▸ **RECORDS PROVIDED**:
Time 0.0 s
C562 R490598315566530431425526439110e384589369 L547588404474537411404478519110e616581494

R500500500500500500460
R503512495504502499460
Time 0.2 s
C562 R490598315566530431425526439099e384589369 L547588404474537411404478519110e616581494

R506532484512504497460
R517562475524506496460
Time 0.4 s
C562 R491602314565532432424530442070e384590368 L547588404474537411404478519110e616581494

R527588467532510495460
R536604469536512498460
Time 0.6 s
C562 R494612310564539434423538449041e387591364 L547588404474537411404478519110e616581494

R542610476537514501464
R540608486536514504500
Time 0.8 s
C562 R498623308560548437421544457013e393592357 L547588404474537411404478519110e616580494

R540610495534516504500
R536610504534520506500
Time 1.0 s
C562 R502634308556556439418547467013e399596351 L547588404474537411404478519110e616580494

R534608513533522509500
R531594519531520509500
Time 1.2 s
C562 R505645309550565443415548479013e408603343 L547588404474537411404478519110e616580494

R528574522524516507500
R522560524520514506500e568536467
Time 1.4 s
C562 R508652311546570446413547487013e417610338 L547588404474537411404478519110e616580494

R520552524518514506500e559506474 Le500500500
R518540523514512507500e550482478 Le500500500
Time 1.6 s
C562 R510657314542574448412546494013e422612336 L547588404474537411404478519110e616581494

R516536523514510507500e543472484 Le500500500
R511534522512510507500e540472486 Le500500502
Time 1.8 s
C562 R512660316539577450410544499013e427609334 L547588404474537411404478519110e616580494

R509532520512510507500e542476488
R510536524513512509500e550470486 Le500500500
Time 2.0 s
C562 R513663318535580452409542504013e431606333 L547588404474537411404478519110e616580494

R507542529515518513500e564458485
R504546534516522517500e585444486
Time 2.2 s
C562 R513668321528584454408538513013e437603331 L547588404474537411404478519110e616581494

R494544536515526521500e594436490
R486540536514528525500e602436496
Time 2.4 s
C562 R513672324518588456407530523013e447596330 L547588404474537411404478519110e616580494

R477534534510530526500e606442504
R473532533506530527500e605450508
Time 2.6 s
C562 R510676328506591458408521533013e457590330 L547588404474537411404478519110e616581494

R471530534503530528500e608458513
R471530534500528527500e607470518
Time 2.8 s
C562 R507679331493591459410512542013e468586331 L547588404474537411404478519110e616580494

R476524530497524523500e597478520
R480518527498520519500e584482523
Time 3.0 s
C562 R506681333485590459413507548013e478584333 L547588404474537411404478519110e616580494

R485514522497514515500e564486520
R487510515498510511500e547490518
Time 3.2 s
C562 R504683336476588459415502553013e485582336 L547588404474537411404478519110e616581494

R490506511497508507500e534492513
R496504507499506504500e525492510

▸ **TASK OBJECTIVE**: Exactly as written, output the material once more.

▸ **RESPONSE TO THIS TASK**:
Time 0.0 s
C562 R490598315566530431425526439110e384589369 L547588404474537411404478519110e616581494

R500500500500500500460
R503512495504502499460
Time 0.2 s
C562 R490598315566530431425526439099e384589369 L547588404474537411404478519110e616581494

R506532484512504497460
R517562475524506496460
Time 0.4 s
C562 R491602314565532432424530442070e384590368 L547588404474537411404478519110e616581494

R527588467532510495460
R536604469536512498460
Time 0.6 s
C562 R494612310564539434423538449041e387591364 L547588404474537411404478519110e616581494

R542610476537514501464
R540608486536514504500
Time 0.8 s
C562 R498623308560548437421544457013e393592357 L547588404474537411404478519110e616580494

R540610495534516504500
R536610504534520506500
Time 1.0 s
C562 R502634308556556439418547467013e399596351 L547588404474537411404478519110e616580494

R534608513533522509500
R531594519531520509500
Time 1.2 s
C562 R505645309550565443415548479013e408603343 L547588404474537411404478519110e616580494

R528574522524516507500
R522560524520514506500e568536467
Time 1.4 s
C562 R508652311546570446413547487013e417610338 L547588404474537411404478519110e616580494

R520552524518514506500e559506474 Le500500500
R518540523514512507500e550482478 Le500500500
Time 1.6 s
C562 R510657314542574448412546494013e422612336 L547588404474537411404478519110e616581494

R516536523514510507500e543472484 Le500500500
R511534522512510507500e540472486 Le500500502
Time 1.8 s
C562 R512660316539577450410544499013e427609334 L547588404474537411404478519110e616580494

R509532520512510507500e542476488
R510536524513512509500e550470486 Le500500500
Time 2.0 s
C562 R513663318535580452409542504013e431606333 L547588404474537411404478519110e616580494

R507542529515518513500e564458485
R504546534516522517500e585444486
Time 2.2 s
C562 R513668321528584454408538513013e437603331 L547588404474537411404478519110e616581494

R494544536515526521500e594436490
R486540536514528525500e602436496
Time 2.4 s
C562 R513672324518588456407530523013e447596330 L547588404474537411404478519110e616580494

R477534534510530526500e606442504
R473532533506530527500e605450508
Time 2.6 s
C562 R510676328506591458408521533013e457590330 L547588404474537411404478519110e616581494

R471530534503530528500e608458513
R471530534500528527500e607470518
Time 2.8 s
C562 R507679331493591459410512542013e468586331 L547588404474537411404478519110e616580494

R476524530497524523500e597478520
R480518527498520519500e584482523
Time 3.0 s
C562 R506681333485590459413507548013e478584333 L547588404474537411404478519110e616580494

R485514522497514515500e564486520
R487510515498510511500e547490518
Time 3.2 s
C562 R504683336476588459415502553013e485582336 L547588404474537411404478519110e616581494

R490506511497508507500e534492513
R496504507499506504500e525492510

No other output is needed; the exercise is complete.